The tight, Chicago rhythm section, synchronized like a Swiss watch, follows every accent, every dynamic ebb and flow, every break like one being with four bodies. Let me say right here that, even on a ballad, James Knowles is a locomotive and the giant sound of this band fills the entire block with emotion and power. At the end of the tune the entire crowd is on its feet giving Rob and the Big Otis a standing ovation, and this is only the second song!

 I’m hearing echoes of Albert Collins and Otis Rush, just as the previous tune has allowed glimpses of a young Buddy Guy. It’s blues filtered through the senses of a fresh set of hands, Rob Blaine’s hands, fingers flying over lightening fast licks with emphatic rhythmic embellishments.

Rob Blaine
photo: Jennifer Wheeler

The Big Otis, like a giant earth moving machine, rolls through a classic, extended ending, filling every second of their allotted time. The crowd leaps to its feet as one, demanding an encore. Throughout the se,t the band remain focused on each other, exchanging knowing smiles and glances, it’s like we’re watching their private lives spelled out in musical fury. If I were to describe the Big Otis experience using one word it would have to be FURIOUS!

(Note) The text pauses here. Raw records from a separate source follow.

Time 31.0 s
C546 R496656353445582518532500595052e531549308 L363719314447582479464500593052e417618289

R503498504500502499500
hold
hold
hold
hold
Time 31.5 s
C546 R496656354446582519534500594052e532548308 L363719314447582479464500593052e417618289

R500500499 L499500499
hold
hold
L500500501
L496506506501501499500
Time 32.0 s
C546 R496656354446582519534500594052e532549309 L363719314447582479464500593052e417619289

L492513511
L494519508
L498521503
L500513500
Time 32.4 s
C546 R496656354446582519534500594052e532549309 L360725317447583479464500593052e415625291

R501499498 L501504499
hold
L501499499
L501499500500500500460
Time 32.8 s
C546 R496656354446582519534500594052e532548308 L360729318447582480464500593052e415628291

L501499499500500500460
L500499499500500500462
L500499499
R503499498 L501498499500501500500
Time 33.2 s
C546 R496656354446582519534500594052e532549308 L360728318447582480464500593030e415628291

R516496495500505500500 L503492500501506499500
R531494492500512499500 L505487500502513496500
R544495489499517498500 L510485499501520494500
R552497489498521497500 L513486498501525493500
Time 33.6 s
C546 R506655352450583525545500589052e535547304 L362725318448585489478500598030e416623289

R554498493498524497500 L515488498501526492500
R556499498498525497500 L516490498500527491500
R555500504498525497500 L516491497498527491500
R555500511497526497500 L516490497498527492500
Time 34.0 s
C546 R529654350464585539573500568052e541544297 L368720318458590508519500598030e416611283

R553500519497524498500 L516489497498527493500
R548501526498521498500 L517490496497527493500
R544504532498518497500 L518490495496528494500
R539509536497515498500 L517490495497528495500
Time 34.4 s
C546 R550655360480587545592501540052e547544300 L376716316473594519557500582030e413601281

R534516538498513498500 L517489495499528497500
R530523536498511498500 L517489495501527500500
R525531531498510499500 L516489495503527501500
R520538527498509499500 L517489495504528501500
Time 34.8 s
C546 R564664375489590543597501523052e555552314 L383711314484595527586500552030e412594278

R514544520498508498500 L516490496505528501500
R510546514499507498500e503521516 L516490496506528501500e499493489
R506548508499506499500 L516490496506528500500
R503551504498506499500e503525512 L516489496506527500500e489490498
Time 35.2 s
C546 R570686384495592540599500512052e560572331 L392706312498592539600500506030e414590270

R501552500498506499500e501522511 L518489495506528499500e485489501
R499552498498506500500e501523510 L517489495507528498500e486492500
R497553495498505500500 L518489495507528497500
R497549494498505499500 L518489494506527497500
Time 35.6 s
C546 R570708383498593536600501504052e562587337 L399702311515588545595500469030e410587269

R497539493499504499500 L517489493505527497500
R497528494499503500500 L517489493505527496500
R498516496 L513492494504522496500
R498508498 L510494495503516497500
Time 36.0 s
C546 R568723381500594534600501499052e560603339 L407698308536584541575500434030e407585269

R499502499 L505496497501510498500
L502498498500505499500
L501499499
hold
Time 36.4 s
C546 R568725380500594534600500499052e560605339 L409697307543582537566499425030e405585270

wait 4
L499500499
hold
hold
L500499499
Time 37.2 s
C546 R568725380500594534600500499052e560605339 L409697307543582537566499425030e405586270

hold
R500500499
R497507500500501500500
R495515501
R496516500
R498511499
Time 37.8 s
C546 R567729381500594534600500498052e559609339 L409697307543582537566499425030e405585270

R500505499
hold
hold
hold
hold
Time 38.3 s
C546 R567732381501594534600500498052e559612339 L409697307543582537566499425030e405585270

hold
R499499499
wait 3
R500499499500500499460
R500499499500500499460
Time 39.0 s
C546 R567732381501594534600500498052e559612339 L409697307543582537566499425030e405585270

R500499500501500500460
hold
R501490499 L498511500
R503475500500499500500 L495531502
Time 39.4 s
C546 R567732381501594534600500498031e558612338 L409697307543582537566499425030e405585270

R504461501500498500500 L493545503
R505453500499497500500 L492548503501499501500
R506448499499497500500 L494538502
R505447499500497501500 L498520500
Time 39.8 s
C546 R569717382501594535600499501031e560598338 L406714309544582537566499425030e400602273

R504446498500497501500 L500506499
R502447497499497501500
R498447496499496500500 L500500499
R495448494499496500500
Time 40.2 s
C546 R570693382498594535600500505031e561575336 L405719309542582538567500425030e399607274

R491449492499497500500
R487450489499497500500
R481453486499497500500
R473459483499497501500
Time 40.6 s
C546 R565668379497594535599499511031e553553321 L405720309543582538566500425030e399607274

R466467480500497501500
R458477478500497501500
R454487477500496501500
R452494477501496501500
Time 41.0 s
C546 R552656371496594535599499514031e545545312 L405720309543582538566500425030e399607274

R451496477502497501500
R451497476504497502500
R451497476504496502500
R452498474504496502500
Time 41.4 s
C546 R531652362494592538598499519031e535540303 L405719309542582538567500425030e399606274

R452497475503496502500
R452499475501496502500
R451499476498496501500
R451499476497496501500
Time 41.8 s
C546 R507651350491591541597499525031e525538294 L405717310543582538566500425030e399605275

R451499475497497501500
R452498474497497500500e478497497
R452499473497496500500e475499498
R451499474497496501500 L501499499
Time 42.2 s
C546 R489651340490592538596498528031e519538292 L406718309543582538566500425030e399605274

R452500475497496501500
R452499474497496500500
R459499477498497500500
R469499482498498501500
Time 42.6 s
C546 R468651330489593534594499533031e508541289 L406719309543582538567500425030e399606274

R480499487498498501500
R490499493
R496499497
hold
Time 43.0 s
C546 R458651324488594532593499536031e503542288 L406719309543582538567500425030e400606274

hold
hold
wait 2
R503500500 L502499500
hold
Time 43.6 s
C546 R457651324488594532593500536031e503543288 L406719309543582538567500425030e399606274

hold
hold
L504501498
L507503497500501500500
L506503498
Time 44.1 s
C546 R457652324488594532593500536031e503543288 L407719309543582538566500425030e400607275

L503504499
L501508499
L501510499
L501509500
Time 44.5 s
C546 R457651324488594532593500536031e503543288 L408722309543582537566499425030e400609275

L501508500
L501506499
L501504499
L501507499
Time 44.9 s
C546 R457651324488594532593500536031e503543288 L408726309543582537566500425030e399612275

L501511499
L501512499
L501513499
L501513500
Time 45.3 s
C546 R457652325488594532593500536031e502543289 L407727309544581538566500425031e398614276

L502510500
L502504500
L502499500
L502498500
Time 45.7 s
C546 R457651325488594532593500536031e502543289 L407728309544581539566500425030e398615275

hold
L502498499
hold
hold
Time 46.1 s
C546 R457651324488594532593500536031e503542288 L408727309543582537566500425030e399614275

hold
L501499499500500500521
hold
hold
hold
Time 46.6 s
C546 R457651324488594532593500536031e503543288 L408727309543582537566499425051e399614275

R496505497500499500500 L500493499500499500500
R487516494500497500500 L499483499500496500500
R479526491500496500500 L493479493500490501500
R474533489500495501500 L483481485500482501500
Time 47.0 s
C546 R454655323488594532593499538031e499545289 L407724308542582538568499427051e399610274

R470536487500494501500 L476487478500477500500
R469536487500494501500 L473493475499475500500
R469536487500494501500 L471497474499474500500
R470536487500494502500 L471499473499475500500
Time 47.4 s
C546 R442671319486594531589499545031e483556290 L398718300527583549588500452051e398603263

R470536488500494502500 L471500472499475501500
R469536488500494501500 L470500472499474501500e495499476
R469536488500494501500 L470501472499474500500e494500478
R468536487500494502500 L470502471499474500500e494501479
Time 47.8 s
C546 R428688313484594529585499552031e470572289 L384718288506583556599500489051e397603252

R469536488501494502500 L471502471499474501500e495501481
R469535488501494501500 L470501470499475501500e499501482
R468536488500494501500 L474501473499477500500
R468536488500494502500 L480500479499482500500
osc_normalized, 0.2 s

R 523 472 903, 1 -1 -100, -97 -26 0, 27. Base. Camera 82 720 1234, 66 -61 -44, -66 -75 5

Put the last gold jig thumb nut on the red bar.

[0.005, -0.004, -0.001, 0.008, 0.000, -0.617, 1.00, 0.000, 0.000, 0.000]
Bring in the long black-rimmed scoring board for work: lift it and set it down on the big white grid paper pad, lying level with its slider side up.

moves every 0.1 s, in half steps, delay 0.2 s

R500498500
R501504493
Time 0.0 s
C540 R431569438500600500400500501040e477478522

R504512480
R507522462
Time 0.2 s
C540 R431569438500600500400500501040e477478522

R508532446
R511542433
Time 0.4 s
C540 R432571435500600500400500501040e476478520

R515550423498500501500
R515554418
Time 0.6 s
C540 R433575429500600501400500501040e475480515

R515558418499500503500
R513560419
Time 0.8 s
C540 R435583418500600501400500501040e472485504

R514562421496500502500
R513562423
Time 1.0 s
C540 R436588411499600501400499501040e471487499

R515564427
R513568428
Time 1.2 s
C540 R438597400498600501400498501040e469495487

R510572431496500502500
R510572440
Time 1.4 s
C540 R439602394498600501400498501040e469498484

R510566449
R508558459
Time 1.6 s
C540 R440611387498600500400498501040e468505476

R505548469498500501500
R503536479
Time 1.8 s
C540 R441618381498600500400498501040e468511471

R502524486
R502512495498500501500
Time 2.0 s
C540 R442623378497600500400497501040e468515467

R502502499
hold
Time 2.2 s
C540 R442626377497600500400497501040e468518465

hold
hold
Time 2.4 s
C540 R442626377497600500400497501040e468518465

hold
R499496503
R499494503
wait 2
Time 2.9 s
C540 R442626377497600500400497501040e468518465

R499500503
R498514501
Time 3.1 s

Of course, they went on to the finals and took third place, in spite of the fact they were competing with some of the finest groups in the competition (including the powerful Blues Sur Seine-French entry, AWEK, who played their smoking brand of Texas blues at the Hard Rock earlier that night). But no judge could resist the power of Big Otis and their leader Rob Blaine, who won the Albert King Award for Best Guitarist.

After the show, I asked Rob how he and the band had prepared for the competition.

“We pretty much just went in saying we were gonna just have fun and not think about it too much, just have a good time and do our thing.”

Then I asked him: “What was in your mind going into that last showcase at the Orpheum?”

His answer:  “The Orpheum was kind of the same thing, but I really wanted to show Memphis what the new school Chicago blues is all about, especially on that big of a scale.”

That’s right, as Rob said, Chicago’s not a history lesson; we’re still writing the book and the latest chapter is named Big Otis.